Like other sanitizers, TSan is built into Clang and can be used with any recent Clang/LLVM toolchain. If your C/C++ project already uses e.g. AddressSanitizer (which we also highly recommend), deploying ThreadSanitizer will be very straightforward from a toolchain perspective.

Challenges in Deployment

Benign vs. Impactful Bugs

Despite ThreadSanitizer being a very well designed tool, we had to overcome a variety of challenges at Mozilla during the deployment phase. The most significant issue we faced was that it is really difficult to prove that data races are actually harmful at all and that they impact the everyday use of Firefox. In particular, the term “benign” came up often. Benign data races acknowledge that a particular data race is actually a race, but assume that it does not have any negative side effects.

While benign data races do exist, we found (in agreement with previous work on this subject [1] [2]) that data races are very easily misclassified as benign. The reasons for this are clear: It is hard to reason about what compilers can and will optimize, and confirmation for certain “benign” data races requires you to look at the assembler code that the compiler finally produces.
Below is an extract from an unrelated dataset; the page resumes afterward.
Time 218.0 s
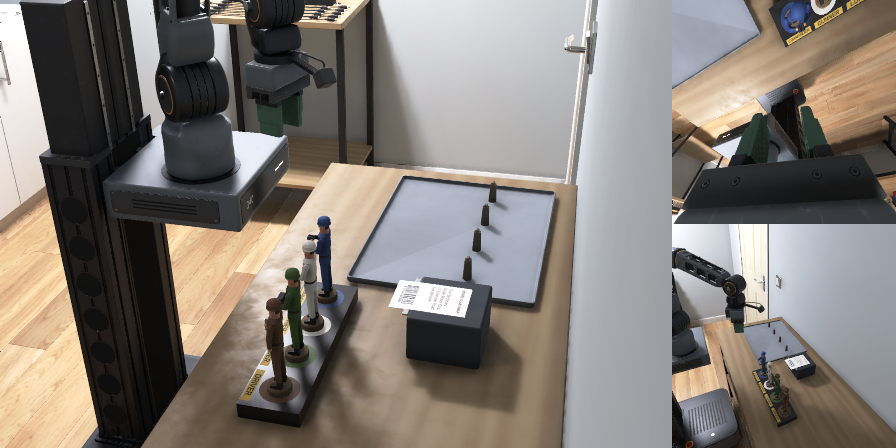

Needless to say, this procedure is often much more time consuming than fixing the actual data race and also not future-proof. As a result, we decided that the ultimate goal should be a “no data races” policy that declares even benign data races as undesirable due to their risk of misclassification, the required time for investigation and the potential risk from future compilers (with better optimizations) or future platforms (e.g. ARM).

However, it was clear that establishing such a policy would require a lot of work, both on the technical side as well as in convincing developers and management. In particular, we could not expect a large amount of resources to be dedicated to fixing data races with no clear product impact. This is where TSan’s suppression list came in handy:

We knew we had to stop the influx of new data races but at the same time get the tool usable without fixing all legacy issues. The suppression list (in particular the version compiled into Firefox) allowed us to temporarily ignore data races once we had them on file and ultimately bring up a TSan build of Firefox in CI that would automatically avoid further regressions. Of course, security bugs required specialized handling, but were usually easy to recognize (e.g. racing on non-thread safe pointers) and were fixed quickly without suppressions.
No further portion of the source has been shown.